Thursday, June 10, 2010

Alzheimer, Albrecht: Losing Is/Is Not Art

Alzheimer:

alt = old
als = as
al = all
heim = home
er = he

The google book about Alzheimer has random gaps, as if omission or forgetting were a sales pitch. I buy the book, Alzheimer: The Life of a Physician and the Career of a Disease, by Konrad & Ulrike Maurer, published in Germany in 1998 and by Columbia University Press in 2003. It is worth having, if for Figure 5.6 alone: "Alzheimer jumping rope." He is seen from the back. His jacket has caught the air like a petticoat; his arms are extended like wings; one leg is missing, the one he has just guided over the rope extended by two women and a girl in long dresses.

His voice comes to us mostly in questions. He asks them of his patients. What is your name? What is your husband's name? What year is it? 5 x 7 is what? What am I holding in my hand? Where are you? Sometimes the answers work, often they do not, like bad keys. Sometimes the answer is that I was born this year. Sometimes the answer is I don't know. Sometimes the answer is I'm going to die. When did you get married? To which: "indeed, the woman lives on the same corridor."


Alzheimer's: to discover is to own. The Amerigo Vespuci of forgetting. His exquisitely drawn maps of neurofibrils and brain plaque. An exactitude that meets its unraveling in "softness of the brain."

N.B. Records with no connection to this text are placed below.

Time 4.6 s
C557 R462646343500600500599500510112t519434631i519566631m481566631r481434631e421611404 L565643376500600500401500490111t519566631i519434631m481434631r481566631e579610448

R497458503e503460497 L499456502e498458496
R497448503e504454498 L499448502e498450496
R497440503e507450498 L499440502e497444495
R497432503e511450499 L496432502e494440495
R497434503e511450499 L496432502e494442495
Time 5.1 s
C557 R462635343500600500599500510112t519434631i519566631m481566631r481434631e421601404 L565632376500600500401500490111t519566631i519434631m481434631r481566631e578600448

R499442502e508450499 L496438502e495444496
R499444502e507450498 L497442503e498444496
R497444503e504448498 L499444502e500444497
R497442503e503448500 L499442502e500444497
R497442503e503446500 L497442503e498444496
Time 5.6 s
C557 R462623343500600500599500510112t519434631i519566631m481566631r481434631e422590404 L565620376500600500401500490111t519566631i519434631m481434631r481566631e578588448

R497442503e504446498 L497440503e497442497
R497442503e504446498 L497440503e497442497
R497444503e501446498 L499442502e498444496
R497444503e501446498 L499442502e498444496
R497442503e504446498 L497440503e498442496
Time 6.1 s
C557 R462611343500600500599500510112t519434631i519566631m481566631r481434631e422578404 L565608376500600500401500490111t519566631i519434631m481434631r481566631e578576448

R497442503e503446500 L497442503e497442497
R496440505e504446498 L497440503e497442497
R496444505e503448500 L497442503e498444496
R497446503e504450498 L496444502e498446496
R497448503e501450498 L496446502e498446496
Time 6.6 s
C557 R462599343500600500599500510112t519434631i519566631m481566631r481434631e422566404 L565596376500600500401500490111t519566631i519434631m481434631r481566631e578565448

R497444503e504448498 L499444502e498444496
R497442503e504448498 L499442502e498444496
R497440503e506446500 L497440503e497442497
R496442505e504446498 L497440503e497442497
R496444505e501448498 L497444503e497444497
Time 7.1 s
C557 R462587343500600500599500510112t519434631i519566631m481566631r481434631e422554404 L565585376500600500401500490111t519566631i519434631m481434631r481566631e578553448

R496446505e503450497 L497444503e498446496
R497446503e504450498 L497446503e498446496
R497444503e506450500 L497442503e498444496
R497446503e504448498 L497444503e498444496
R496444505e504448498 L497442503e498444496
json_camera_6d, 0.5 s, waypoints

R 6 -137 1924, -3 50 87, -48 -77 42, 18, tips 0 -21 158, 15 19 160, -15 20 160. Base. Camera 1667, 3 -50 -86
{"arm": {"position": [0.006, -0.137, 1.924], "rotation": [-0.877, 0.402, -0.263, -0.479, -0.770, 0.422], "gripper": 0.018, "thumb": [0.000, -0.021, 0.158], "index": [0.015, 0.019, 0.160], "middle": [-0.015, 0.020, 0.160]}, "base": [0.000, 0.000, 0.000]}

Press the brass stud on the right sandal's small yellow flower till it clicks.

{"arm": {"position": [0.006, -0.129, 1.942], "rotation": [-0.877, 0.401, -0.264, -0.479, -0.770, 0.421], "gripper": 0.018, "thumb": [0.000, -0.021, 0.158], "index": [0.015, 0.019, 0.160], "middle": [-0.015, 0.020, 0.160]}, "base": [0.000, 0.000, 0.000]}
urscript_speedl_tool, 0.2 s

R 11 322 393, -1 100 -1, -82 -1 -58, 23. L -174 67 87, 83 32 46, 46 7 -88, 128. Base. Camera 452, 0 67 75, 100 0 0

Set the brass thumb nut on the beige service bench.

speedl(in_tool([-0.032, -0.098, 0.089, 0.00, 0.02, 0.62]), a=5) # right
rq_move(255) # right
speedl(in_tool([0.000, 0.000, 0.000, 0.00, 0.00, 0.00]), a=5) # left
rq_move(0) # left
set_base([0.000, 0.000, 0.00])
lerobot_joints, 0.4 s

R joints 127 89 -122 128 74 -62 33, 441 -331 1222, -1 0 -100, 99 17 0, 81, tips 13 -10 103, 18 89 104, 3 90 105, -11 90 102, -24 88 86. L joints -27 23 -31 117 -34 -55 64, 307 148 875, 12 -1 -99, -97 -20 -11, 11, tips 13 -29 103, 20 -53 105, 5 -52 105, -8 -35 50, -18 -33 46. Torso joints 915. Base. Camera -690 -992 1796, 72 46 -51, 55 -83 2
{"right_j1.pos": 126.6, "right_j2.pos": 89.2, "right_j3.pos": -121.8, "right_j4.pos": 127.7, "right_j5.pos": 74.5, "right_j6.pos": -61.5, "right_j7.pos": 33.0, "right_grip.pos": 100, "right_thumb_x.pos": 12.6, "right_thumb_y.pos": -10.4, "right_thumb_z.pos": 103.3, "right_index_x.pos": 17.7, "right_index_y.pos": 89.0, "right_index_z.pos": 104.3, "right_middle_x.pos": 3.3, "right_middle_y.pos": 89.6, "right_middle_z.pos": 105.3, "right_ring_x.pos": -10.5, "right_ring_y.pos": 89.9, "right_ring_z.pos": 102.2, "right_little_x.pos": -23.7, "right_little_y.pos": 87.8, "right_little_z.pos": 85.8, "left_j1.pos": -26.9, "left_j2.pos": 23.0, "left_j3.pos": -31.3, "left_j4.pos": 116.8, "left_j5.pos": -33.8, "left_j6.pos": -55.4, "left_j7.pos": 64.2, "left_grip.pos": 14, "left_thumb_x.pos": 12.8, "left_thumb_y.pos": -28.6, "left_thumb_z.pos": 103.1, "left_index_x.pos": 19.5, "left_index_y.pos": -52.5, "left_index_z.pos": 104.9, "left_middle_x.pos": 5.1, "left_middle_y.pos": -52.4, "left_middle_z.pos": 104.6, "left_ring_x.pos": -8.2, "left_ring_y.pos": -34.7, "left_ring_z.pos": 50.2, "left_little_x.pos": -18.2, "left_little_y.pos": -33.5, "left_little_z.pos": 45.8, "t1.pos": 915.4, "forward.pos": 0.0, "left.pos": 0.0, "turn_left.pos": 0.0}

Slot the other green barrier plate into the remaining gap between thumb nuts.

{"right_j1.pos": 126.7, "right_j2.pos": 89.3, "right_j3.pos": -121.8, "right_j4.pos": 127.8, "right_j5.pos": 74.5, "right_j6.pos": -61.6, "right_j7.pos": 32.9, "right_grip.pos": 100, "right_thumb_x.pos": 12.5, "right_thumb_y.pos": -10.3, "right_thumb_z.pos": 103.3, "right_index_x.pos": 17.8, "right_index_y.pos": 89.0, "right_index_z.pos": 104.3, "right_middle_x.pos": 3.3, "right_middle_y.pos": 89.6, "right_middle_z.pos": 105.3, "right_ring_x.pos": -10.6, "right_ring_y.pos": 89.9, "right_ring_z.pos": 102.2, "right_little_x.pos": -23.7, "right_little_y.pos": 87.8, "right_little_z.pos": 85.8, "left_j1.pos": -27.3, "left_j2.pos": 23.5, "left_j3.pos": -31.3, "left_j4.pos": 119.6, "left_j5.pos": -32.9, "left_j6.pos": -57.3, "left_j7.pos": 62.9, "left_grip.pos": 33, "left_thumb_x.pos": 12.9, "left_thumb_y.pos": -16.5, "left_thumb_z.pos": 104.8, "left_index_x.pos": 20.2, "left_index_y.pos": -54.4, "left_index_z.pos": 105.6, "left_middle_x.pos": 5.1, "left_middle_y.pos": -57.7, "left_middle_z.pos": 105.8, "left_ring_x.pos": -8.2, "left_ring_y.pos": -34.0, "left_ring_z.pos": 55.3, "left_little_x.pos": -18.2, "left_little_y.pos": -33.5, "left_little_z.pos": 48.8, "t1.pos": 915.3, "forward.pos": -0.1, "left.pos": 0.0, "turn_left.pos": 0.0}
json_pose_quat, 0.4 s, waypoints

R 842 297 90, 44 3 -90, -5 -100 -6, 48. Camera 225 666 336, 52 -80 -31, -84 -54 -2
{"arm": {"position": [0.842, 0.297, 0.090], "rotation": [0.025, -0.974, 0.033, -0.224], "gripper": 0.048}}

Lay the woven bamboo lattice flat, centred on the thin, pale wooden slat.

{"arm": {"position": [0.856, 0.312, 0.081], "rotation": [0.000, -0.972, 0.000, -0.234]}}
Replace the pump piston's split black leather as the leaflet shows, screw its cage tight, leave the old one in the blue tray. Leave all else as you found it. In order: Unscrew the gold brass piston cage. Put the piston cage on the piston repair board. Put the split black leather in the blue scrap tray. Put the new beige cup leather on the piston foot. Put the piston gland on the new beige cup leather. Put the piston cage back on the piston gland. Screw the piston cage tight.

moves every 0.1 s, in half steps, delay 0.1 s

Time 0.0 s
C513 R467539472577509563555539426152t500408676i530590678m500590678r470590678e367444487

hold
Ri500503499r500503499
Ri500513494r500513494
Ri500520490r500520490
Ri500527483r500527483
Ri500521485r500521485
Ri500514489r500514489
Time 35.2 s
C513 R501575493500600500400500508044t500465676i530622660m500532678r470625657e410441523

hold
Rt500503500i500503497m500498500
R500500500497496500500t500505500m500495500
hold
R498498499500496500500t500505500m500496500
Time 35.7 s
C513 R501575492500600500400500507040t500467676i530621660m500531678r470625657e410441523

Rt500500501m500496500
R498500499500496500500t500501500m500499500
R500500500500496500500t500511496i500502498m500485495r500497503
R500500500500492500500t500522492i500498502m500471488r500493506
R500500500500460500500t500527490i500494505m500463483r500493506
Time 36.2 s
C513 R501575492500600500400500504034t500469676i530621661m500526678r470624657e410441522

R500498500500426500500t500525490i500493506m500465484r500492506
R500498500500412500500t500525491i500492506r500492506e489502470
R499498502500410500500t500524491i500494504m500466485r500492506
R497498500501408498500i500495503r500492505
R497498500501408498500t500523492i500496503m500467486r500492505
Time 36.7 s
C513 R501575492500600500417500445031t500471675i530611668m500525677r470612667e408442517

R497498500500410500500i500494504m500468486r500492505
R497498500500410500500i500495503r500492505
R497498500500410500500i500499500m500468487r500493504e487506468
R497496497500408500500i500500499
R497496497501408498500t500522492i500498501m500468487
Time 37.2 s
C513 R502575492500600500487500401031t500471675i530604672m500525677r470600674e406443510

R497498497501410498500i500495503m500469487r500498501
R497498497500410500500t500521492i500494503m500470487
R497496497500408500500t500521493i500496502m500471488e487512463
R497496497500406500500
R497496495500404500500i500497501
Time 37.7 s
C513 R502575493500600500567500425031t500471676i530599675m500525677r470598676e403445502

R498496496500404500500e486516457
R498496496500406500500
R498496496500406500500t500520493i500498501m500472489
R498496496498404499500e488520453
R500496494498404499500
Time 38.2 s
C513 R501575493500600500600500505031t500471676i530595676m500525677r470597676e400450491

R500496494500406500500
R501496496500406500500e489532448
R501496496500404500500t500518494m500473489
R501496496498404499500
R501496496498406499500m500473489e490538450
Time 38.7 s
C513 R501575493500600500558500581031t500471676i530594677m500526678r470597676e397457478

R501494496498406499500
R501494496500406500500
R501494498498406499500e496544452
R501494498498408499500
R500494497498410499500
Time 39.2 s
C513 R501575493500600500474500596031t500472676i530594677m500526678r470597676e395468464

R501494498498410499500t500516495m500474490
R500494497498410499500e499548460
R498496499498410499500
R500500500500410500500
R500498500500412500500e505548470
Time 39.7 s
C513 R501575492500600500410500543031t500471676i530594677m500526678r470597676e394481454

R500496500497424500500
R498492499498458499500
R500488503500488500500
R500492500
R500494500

Auguste D. was his dinghy, his craft, his vessel, the Matson container ship to his idea. Auguste D. was jealous of her husband, a railroad clerk, forgot how to cook, screamed constantly, soiled herself, lost weight. When she died, he received her brain; he drew its tendrils, its blockages, its shrinkage. On her last day she "was very loud," was "very dazed," had ulcerated skin, pneumonia in both lobes. She died at quarter to 6. She had been ill for four and a half years. Her husband could not make his payments at the end. Dr. Alois Alzheimer paid.

With her free hand,
she swats at me, screams,
Stop it. Leave me here to die.

That was the day Malaika King Albrecht's mother forgot how to get out of the car. Al = all. Brecht = alienation of the audience, Bertolt. Durer: endure, duration.

Then she cusses, such a string of words.
For a moment I'm almost glad
she remembers them. (17)

There is little art to this losing. Losing objects, losing loved ones, these are artful. Losing your bedroom, losing the name for puppy, losing control of the car: these are not. What once was there is gone. What once was there reappears: "Learn to see dead family members / in the dark. Over / and over, call to them." (25)

While those of us who cannot see the dead must learn to forget, too. "Sometimes I / start to dial your number / before I remember." (35)

The final section of King Albrecht's small book is "Erasure," which re-presents some of the poems already printed in the text. The words are lighter, they are disappearing, save for a few bold ones, like "my mother" and "can't get back" and "Remember?" The poet cannot completely let her language go. There are still words where erasure is being enacted. Let them go. Erase them. They are gone. And yet their interference assures us there is no new poem, no Rad I Os to Paradise Lost, just occasional blurts of sense gathered from out of the white noise. Forgetting is not clean, or quiet.

Other absences, elisions: Alzheimer's colleague, Dr. Rudin (umlaut over the u). First mention on page 109: "The second scientific assistant, Swiss-born Ernst Rudin, because full professor of psychiatry in Munich in 1933 and a member of the specialist advisory council for population and racial policy in the Third Reich's Interior Ministry; he can be considered a pioneer of German 'Hereditary and Racial Care.'" (109)

Second mention: "As a scientist he distinguished himself primarily with works on the genealogy of schizophrenia. However, he continues to be remembered for writing the medical commentary on the Nazi law on the prevention of congenitally ill offspring, a law he also helped to implement."

Pioneer
Remembered

The ethics--the lack thereof--in these terms astonishes.